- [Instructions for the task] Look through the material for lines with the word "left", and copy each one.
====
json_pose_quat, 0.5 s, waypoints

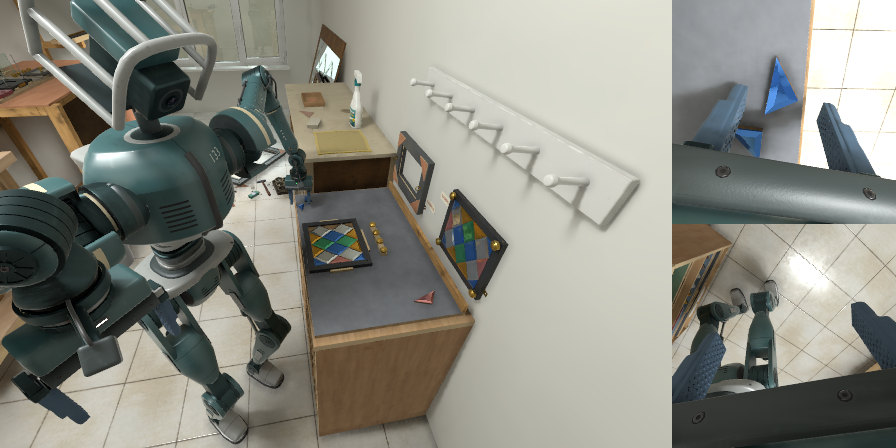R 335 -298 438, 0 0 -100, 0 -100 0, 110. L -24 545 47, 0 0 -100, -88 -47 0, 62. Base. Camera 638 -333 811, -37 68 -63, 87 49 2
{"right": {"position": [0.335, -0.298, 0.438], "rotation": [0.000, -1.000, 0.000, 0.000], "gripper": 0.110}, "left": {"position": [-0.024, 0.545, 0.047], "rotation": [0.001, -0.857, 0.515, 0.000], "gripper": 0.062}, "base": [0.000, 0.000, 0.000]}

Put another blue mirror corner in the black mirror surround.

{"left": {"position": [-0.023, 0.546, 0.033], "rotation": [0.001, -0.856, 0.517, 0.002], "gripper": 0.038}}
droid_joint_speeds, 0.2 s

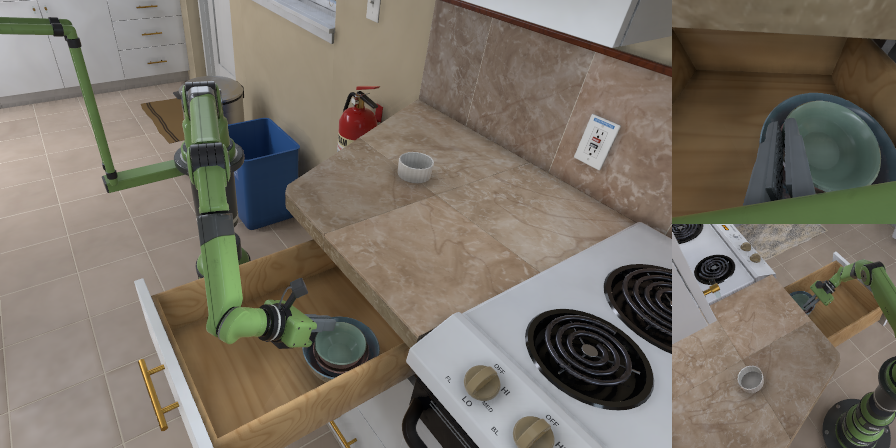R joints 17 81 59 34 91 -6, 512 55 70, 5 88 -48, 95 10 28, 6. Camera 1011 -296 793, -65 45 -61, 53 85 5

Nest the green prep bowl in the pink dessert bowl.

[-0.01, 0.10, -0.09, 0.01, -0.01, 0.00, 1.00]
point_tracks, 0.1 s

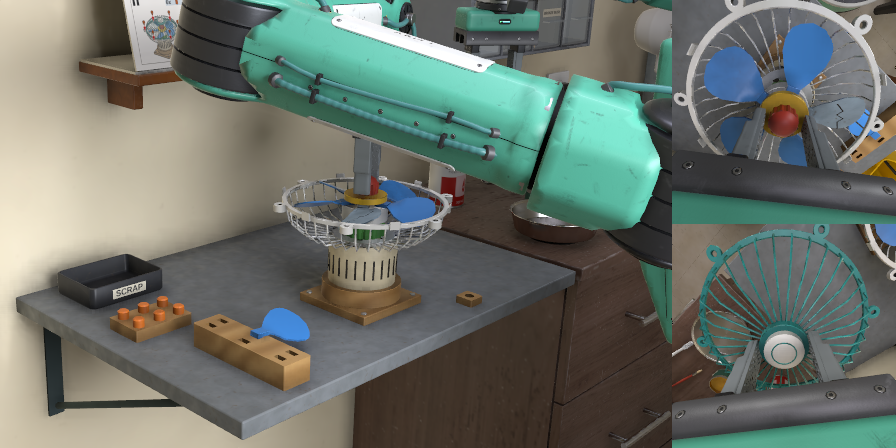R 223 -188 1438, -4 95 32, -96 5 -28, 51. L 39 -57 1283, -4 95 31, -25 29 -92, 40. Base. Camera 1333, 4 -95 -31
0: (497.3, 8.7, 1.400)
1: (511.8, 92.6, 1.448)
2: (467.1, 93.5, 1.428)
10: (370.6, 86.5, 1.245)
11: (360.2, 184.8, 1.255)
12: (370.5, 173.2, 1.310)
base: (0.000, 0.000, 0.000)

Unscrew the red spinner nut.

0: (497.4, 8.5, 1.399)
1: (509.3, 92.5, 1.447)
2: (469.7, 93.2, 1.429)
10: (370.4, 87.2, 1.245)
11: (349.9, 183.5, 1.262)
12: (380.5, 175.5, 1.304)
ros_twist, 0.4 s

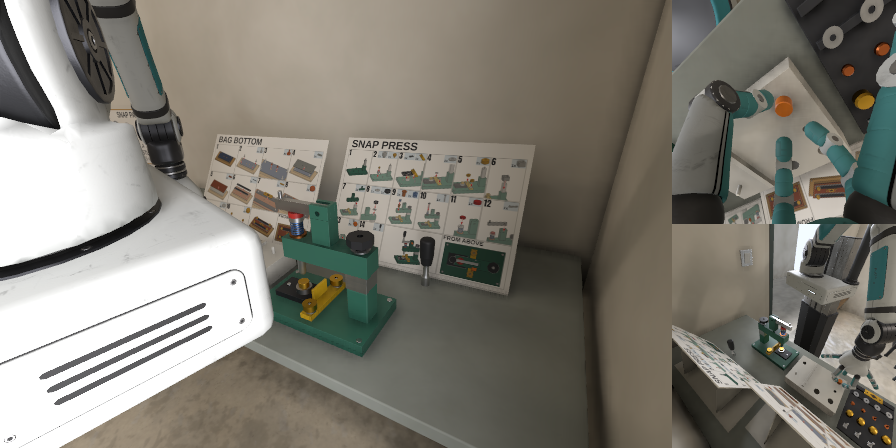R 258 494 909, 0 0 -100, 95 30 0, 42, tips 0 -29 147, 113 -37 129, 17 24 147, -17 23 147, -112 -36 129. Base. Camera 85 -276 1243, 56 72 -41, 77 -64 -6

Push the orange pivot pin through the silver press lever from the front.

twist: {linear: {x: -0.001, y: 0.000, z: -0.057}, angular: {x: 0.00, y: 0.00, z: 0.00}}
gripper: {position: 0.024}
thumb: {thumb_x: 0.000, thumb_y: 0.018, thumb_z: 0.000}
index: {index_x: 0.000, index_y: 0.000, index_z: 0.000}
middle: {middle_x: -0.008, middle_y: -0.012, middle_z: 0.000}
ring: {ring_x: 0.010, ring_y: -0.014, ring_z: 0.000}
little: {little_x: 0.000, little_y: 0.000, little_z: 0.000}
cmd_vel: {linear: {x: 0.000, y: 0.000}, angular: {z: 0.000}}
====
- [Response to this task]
{"right": {"position": [0.335, -0.298, 0.438], "rotation": [0.000, -1.000, 0.000, 0.000], "gripper": 0.110}, "left": {"position": [-0.024, 0.545, 0.047], "rotation": [0.001, -0.857, 0.515, 0.000], "gripper": 0.062}, "base": [0.000, 0.000, 0.000]}
{"left": {"position": [-0.023, 0.546, 0.033], "rotation": [0.001, -0.856, 0.517, 0.002], "gripper": 0.038}}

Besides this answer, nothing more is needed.